Since then, the United States and Pakistan have been maintaining an uneasy partnership. The past nine years of US-Pakistan partnership have seen Washington accusing Pakistan of not doing enough in the war on terror. Some US generals and officials even alleged that a section of Pakistan’s intelligence agency, the Inter-Service Intelligence, maintained close relationship with the Taliban and gave them advance warning of US moves.
Pakistan would respond by pointing out that thousands of Pakistani soldiers have laid down their life in the war on terror – more than any other country in the US-led alliance. It would eat the humble pie because it knows antagonising the United States would mean strengthening of US ties with India.
Of course, Pakistan benefited by joining the war. The US has been pumping in billions of dollars to keep Pakistan’s economy afloat. But the damage far outweighs the benefits. Pakistan is more unstable today than it had been before the US war on terror. Its defences on its eastern and southern borders with India have been weakened because of the deployment of troops on the Western border to fight the Taliban. Prior to the war, only a handful of Pakistanis could be labelled as extremists, but today the extremists’ ranks swell by the day. Before the war, Afghanistan had a pro-Pakistan government. But today, it has a pro-Indian government.
Given the servile behaviour of the Pakistani government in the past, its decision to close down the supply road may have taken the US by surprise.
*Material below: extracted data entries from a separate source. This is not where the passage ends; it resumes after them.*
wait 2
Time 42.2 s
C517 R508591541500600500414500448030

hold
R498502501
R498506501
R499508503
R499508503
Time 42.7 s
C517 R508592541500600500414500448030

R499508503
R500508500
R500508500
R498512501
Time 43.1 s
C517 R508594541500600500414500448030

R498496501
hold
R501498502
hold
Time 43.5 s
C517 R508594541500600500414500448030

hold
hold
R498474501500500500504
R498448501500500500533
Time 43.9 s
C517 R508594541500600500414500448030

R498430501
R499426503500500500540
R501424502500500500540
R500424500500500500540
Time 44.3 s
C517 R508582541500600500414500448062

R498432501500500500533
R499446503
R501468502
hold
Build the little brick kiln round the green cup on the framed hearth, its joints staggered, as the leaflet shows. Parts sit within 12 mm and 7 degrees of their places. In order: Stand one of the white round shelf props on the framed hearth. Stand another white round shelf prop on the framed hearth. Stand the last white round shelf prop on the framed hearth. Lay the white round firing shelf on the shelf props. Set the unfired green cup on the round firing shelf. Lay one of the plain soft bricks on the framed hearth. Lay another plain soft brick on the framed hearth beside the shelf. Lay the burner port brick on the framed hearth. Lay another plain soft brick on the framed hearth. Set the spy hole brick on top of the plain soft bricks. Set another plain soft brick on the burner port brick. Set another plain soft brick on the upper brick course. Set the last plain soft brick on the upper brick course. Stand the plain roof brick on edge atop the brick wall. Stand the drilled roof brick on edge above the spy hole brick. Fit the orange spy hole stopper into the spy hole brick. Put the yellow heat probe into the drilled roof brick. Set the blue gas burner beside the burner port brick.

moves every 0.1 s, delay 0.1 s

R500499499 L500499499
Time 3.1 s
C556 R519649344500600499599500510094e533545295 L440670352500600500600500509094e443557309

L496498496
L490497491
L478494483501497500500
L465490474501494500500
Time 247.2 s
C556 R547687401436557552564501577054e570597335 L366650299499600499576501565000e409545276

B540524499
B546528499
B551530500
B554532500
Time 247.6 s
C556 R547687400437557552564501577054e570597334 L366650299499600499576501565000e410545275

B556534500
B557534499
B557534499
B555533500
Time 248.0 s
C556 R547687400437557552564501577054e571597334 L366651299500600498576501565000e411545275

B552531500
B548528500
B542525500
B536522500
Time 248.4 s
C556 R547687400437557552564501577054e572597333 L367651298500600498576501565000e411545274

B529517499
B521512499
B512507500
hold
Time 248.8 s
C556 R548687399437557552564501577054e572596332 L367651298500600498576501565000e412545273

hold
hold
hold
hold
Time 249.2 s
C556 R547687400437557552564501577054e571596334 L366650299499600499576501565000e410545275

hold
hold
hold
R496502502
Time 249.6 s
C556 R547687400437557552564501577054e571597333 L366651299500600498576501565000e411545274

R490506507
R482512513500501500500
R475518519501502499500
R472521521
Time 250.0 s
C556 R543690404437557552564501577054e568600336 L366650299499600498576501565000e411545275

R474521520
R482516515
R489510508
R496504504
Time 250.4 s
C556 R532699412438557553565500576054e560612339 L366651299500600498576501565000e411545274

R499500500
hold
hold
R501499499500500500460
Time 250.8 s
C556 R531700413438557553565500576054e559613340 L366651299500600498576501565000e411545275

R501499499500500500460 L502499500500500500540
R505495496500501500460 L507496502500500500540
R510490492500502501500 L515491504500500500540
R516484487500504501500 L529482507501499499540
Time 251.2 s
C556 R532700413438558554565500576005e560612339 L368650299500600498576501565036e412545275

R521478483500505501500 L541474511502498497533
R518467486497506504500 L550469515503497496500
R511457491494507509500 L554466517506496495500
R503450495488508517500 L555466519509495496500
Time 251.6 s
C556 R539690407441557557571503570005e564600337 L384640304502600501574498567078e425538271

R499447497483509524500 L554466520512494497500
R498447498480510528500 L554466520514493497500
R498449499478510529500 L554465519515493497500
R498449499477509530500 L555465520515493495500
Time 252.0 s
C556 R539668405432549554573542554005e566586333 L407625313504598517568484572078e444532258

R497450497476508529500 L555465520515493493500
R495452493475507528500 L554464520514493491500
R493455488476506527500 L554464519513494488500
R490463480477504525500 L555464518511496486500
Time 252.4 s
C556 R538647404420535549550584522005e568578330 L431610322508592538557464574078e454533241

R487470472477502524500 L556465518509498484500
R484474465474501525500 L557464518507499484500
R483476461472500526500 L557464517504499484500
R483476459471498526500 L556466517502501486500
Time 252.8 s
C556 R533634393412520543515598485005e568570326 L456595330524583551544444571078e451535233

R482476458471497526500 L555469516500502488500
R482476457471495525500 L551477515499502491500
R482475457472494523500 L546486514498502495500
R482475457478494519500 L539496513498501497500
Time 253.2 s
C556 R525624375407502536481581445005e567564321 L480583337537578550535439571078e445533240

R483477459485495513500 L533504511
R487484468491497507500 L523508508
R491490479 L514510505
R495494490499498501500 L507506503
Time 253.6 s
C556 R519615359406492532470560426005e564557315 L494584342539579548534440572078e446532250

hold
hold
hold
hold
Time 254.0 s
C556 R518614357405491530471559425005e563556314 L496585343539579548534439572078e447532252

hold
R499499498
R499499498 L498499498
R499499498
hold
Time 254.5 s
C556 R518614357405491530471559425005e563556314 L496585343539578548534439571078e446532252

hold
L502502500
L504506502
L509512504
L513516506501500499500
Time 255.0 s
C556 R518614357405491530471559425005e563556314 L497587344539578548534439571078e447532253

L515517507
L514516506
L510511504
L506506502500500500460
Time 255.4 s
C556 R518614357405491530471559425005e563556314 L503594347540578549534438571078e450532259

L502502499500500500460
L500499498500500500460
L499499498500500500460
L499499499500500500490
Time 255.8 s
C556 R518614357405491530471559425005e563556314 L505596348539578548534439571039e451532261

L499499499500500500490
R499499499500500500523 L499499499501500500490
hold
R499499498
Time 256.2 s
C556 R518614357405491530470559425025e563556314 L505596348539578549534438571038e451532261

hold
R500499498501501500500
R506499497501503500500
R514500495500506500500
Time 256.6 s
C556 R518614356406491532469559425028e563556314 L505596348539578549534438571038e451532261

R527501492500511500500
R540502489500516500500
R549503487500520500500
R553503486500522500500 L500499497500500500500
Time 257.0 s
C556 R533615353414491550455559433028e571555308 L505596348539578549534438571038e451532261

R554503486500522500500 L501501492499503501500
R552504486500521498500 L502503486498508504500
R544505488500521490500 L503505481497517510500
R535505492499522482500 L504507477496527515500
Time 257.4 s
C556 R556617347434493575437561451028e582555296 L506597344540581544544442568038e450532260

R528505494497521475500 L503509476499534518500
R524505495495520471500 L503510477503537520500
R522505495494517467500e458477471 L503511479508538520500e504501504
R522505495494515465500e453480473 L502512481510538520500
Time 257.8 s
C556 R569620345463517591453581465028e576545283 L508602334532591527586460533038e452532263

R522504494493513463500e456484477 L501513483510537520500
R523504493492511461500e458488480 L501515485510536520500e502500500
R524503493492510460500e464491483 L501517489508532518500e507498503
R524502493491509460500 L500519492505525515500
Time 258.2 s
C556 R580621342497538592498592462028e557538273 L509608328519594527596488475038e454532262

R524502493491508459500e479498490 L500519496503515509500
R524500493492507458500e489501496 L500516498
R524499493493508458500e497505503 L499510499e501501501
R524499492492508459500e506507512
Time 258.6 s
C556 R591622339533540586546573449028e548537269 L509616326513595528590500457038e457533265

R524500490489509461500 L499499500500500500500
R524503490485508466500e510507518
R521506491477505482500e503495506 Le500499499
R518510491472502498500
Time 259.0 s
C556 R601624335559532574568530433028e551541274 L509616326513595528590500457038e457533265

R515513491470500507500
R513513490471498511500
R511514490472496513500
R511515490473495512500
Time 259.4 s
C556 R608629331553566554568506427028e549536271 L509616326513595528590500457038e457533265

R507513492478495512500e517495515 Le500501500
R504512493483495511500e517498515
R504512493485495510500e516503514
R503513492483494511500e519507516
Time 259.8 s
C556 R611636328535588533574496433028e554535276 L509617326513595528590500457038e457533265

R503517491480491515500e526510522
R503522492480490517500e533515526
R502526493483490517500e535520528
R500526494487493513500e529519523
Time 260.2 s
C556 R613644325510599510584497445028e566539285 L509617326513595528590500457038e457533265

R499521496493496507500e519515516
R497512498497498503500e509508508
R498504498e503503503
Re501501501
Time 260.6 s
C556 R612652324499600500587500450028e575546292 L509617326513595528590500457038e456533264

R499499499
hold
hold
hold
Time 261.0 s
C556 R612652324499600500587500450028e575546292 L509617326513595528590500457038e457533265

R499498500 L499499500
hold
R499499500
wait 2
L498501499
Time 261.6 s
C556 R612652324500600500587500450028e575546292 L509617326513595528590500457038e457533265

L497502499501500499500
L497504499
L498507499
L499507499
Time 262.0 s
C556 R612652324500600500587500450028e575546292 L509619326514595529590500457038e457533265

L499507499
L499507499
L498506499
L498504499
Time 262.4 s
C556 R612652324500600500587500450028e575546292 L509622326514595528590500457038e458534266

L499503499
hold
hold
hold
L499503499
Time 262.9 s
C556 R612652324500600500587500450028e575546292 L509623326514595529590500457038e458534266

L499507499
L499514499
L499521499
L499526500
Probably the government took the decision on the advice of the army, a powerful institution in Pakistan’s politics.
Apparently shaken by the dramatic developments in Pakistan, the US tried to link the increased attacks on Taliban targets in Pakistan to an alleged plot by terrorists to attack Europe. The drone attacks also came in response to Pakistan’s refusal to launch a full-scale assault on Taliban militia in flood-ravaged Northern Waziristan.
But the violation of Pakistan’s territorial integrity by US and NATO forces has made Pakistanis ask whether their government has sold the country’s sovereignty wholesale to the Americans. They also fear that such incursions could be a precursor to a major invasion of Pakistan, the only Muslim country with nuclear weapons. Under pressure, the weak and unpopular Pakistani government was forced to act tough. It made use of its ultimate trump card – closing its main supply routes to Afghanistan.
The usually tight security along the road was mysteriously slackened, inviting attacks on tankers and trucks that were stranded after the roads were closed.
Pakistani Foreign Office spokesman Abdul Basit said the border crossing would be reopened only after “public anger eases”. The US which initially insisted that the attack on the check post was an act of self defence, apologized on Wednesday, saying American pilots mistook the Pakistani soldiers for insurgents they were pursuing.
If the supply routes remain closed for months, the US will have no choice but to end its military operations in Afghanistan. The alternative route is via Uzbekistan. But a resolution of the Shanghai Corporation Organisation prevents Uzbekistan from hosting US facilities on its soil.
With the US getting bogged down in the Afghan quagmire, the war against al-Qaeda and the Taliban will apparently not go according to the US plan. President Obama has set 2011 as the year of withdrawal of troops from Afghanistan. Does this mean, the US will leave Afghanistan with the job unfinished? Or will the US send its troops to neighbouring Pakistan in the coming months?